Long put: \(\max(X - S_T,\; 0)\)

  • Profits when \(S_T < X\); loss capped at zero payoff

Short put: \(-\max(X - S_T,\; 0)\)

  • Mirror image of long put; seller’s obligation

Payoff diagrams

From payoff to profit

Profit = Payoff \(-\) Premium

  • The buyer pays the premium upfront, so profit shifts the payoff curve down by the premium amount

  • Break-even for a long call: \(S_T = X + \text{Premium}\)

  • Break-even for a long put: \(S_T = X - \text{Premium}\)

  • Maximum loss for the buyer: the premium paid (limited downside)

  • Maximum loss for the seller: potentially unlimited for a short call; large but bounded (up to \(\approx X\) per unit, net of premium) for a short put

Profit diagrams

FX Options

FX option = right to exchange currencies

An FX option gives the right to exchange one currency for another at a fixed rate.

  • A “EUR call / USD put” is the right to buy EUR and sell USD at strike \(X\) (USD/EUR)

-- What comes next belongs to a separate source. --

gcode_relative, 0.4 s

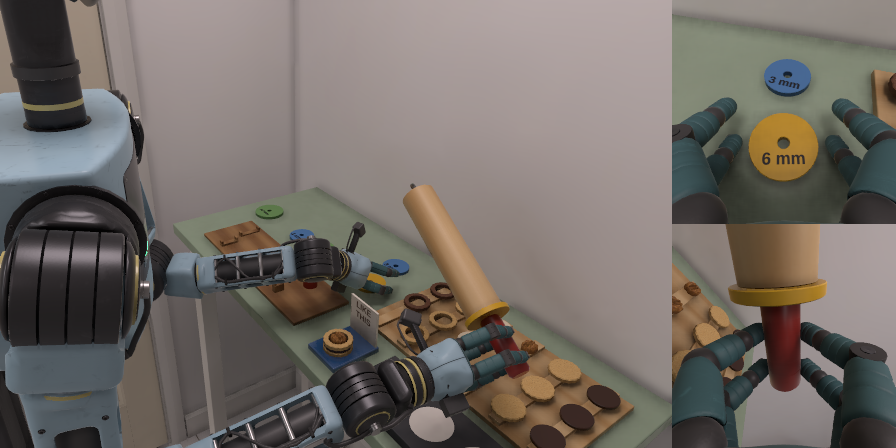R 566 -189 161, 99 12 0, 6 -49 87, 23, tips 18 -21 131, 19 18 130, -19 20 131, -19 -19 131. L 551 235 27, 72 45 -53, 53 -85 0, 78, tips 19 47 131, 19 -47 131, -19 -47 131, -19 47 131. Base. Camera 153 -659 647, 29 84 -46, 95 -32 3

  • A “EUR put / USD call” is the right to sell EUR and buy USD at strike \(X\)

Convention: An FX option is simultaneously a call on one currency and a put on the other.

Example: A EUR call with \(X = 1.10\) USD/EUR gives the right to buy EUR 1 for USD 1.10.

  • Exercise if \(S_T > 1.10\): buy EUR cheaply at 1.10 and sell at market rate \(S_T\)
  • Don’t exercise if \(S_T < 1.10\): buy EUR at the cheaper market rate instead

The forward rate and option moneyness

For a European FX option, the payoff at maturity depends on the terminal spot rate \(S_T\):

\[\text{Call: } \max(S_T - X,\, 0) \qquad \text{Put: } \max(X - S_T,\, 0)\]

Today, the no-arbitrage benchmark for maturity \(T\) is the forward rate (CIP):

\[F_{0,T} \;=\; S_0 \times \frac{1 + r}{1 + r^*}\]

Forward moneyness:

  • \(X < F_{0,T}\): call is ITM forward; put is OTM forward
  • \(X = F_{0,T}\): both are at-the-money forward (ATMF)
  • \(X > F_{0,T}\): call is OTM forward; put is ITM forward

Key takeaway. The forward rate is the no-arbitrage anchor for option moneyness. The terminal payoff still depends on \(S_T\), not on \(F\).

At-the-money forward and put-call parity

For European options with the same strike and expiry, put-call parity gives:

\[c - p \;=\; \frac{F_{0,T} - X}{1 + r}.\]

When \(X = F_{0,T}\):

\[c - p \;=\; 0 \quad\Longrightarrow\quad c = p.\]

This is why the at-the-money forward (ATMF) strike is the natural reference: call and put have the same price, and the forward is the no-arbitrage anchor. The full derivation appears in the next section.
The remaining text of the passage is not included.